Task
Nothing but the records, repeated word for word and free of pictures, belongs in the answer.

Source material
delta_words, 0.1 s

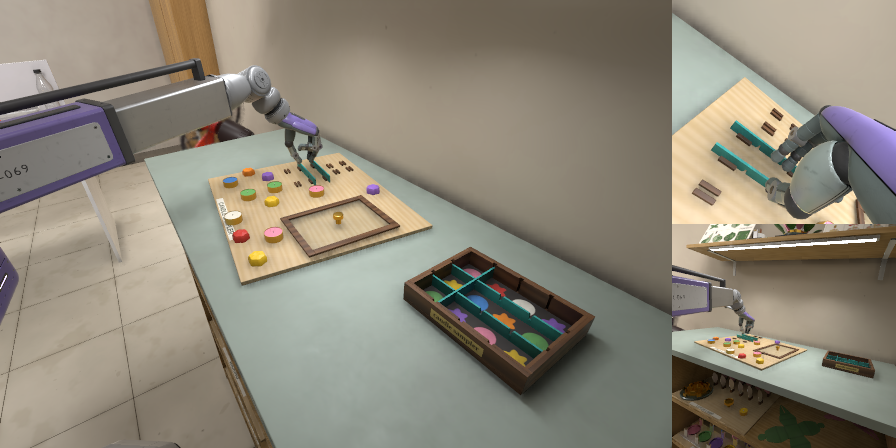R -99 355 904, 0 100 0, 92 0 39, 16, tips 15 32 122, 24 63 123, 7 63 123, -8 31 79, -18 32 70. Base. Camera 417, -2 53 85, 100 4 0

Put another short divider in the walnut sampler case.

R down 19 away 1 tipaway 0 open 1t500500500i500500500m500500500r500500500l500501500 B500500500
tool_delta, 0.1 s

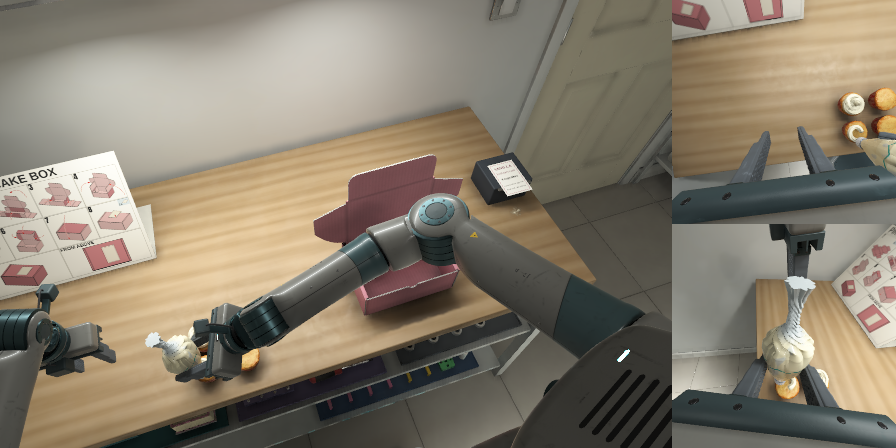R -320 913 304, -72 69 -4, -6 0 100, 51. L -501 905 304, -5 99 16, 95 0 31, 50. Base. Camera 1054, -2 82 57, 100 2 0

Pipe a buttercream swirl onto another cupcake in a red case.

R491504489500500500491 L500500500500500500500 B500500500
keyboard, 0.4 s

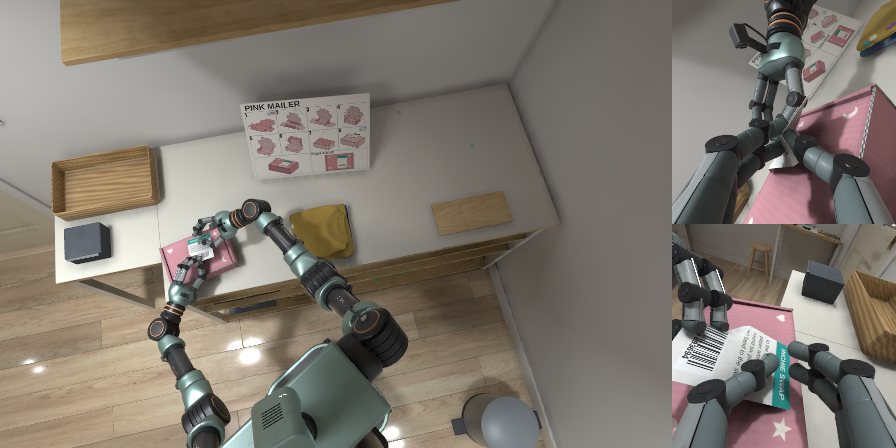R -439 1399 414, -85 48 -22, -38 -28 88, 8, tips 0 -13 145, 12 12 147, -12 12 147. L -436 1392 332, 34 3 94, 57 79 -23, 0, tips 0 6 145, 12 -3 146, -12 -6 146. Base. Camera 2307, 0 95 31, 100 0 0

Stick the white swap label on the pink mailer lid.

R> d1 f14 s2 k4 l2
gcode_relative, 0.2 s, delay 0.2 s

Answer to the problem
delta_words, 0.1 s

R -99 355 904, 0 100 0, 92 0 39, 16, tips 15 32 122, 24 63 123, 7 63 123, -8 31 79, -18 32 70. Base. Camera 417, -2 53 85, 100 4 0

Put another short divider in the walnut sampler case.

R down 19 away 1 tipaway 0 open 1t500500500i500500500m500500500r500500500l500501500 B500500500
tool_delta, 0.1 s

R -320 913 304, -72 69 -4, -6 0 100, 51. L -501 905 304, -5 99 16, 95 0 31, 50. Base. Camera 1054, -2 82 57, 100 2 0

Pipe a buttercream swirl onto another cupcake in a red case.

R491504489500500500491 L500500500500500500500 B500500500
keyboard, 0.4 s

R -439 1399 414, -85 48 -22, -38 -28 88, 8, tips 0 -13 145, 12 12 147, -12 12 147. L -436 1392 332, 34 3 94, 57 79 -23, 0, tips 0 6 145, 12 -3 146, -12 -6 146. Base. Camera 2307, 0 95 31, 100 0 0

Stick the white swap label on the pink mailer lid.

R> d1 f14 s2 k4 l2
gcode_relative, 0.2 s, delay 0.2 s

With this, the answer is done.